What’s on the minds of chief financial officers (CFOs) in the gargantuan consumer packaged goods (CPG) industry reflects general trends impacting the economy at large, so observers in every sector are well advised to take note.
Despite experiencing a slowdown in growth over recent years, the industry is still one of the largest sectors in North America, valued at about $2 trillion, about 10% of gross domestic product, led by well-established companies like Coca-Cola, Procter & Gamble, and L’Oréal.

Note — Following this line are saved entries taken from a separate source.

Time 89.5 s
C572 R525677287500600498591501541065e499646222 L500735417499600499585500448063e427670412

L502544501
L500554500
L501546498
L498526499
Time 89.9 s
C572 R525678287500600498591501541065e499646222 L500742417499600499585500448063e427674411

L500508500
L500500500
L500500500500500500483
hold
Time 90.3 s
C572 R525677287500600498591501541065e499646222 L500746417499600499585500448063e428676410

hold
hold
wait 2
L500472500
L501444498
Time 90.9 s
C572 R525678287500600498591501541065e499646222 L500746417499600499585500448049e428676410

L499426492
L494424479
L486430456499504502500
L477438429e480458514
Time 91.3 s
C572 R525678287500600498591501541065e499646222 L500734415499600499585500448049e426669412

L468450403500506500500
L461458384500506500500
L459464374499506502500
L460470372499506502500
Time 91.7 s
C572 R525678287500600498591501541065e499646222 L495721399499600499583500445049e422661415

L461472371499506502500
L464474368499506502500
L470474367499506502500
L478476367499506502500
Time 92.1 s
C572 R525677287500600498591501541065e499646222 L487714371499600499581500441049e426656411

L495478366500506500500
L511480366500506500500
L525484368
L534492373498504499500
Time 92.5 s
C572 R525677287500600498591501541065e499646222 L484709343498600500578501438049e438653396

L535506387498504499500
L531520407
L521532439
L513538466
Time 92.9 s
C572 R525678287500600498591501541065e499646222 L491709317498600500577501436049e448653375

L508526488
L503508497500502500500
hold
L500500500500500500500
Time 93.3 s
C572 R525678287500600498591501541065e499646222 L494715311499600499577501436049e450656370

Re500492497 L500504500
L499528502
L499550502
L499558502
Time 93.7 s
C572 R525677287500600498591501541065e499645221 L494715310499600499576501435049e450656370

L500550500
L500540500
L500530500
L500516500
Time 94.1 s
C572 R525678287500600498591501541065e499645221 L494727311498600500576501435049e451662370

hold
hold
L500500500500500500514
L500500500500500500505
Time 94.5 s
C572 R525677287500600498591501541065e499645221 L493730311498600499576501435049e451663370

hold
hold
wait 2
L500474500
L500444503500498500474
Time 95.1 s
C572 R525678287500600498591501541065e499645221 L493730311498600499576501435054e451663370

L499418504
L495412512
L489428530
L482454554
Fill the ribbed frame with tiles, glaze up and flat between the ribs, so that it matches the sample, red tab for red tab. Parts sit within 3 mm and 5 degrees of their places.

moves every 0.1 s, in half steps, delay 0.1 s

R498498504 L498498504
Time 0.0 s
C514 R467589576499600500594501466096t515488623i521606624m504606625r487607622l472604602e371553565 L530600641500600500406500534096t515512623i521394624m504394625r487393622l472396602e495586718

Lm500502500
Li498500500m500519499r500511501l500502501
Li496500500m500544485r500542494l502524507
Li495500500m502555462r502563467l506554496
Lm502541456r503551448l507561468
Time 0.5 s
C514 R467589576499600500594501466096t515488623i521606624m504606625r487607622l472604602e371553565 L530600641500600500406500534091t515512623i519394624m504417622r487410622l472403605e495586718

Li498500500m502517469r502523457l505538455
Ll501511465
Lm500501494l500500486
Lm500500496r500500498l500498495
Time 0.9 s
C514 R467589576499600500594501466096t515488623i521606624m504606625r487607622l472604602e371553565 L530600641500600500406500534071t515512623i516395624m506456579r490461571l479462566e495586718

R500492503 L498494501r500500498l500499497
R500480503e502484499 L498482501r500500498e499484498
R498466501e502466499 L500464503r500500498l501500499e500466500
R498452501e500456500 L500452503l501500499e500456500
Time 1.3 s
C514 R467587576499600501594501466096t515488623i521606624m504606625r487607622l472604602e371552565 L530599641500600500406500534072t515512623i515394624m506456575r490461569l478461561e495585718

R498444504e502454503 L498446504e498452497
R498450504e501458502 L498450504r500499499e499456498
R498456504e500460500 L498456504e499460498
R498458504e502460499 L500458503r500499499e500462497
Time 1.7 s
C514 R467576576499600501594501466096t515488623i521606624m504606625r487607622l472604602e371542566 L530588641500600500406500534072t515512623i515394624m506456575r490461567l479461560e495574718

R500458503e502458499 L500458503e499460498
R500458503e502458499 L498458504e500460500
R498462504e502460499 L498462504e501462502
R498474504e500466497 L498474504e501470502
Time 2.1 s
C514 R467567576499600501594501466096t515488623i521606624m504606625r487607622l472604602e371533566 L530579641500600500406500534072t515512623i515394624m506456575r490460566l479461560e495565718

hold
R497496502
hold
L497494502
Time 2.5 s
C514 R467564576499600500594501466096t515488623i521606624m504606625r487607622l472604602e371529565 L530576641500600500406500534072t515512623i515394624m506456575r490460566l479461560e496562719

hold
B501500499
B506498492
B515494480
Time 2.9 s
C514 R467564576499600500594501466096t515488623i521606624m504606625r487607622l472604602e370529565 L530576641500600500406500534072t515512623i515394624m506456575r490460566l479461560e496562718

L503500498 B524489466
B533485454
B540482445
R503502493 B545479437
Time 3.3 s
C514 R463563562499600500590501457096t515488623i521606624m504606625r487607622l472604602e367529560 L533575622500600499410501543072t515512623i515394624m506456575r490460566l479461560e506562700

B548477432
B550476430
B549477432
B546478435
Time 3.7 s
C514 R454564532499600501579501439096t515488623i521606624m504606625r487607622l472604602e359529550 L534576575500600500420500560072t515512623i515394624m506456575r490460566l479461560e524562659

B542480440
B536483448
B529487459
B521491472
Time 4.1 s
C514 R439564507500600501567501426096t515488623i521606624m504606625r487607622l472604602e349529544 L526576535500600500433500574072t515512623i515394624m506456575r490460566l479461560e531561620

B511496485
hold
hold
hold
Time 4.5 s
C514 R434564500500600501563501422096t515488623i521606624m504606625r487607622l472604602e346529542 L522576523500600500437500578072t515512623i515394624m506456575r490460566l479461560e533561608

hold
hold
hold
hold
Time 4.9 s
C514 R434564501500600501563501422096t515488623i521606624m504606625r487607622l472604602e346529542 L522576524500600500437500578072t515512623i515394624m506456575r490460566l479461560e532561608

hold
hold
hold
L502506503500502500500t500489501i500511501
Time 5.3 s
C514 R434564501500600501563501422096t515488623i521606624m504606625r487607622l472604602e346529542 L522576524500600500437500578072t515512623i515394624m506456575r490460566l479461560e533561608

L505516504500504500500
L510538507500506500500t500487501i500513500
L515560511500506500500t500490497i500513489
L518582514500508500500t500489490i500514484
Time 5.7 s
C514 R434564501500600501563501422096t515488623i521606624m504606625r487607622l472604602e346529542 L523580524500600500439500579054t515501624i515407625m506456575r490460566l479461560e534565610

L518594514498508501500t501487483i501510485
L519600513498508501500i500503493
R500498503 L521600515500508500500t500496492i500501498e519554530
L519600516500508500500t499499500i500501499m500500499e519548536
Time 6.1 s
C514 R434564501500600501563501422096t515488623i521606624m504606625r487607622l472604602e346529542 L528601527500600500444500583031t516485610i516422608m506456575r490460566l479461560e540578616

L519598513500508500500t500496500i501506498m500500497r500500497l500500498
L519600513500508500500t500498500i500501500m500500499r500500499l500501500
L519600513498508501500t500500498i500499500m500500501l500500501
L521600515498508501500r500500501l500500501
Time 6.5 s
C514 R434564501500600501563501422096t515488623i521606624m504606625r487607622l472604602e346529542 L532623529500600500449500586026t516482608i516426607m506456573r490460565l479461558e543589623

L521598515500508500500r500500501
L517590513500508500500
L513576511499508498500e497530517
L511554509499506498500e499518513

Procter & Gamble CFO Andre Schulten said CPG companies are now coming up against challenges beyond their control, from supply chain issues to skyrocketing inflation. In this difficult environment, it is even more important for them to optimize in places where they do have control.
In the company’s fiscal fourth quarter earnings call last month, P&G noted that it was leveraging digital technologies to boost both its internal efficiency and its ability to attract consumers. Schulten noted that more than half the company’s advertising is via digital channels, a shift that can be beneficial to the company, considering consumers’ increasing preference for eCommerce.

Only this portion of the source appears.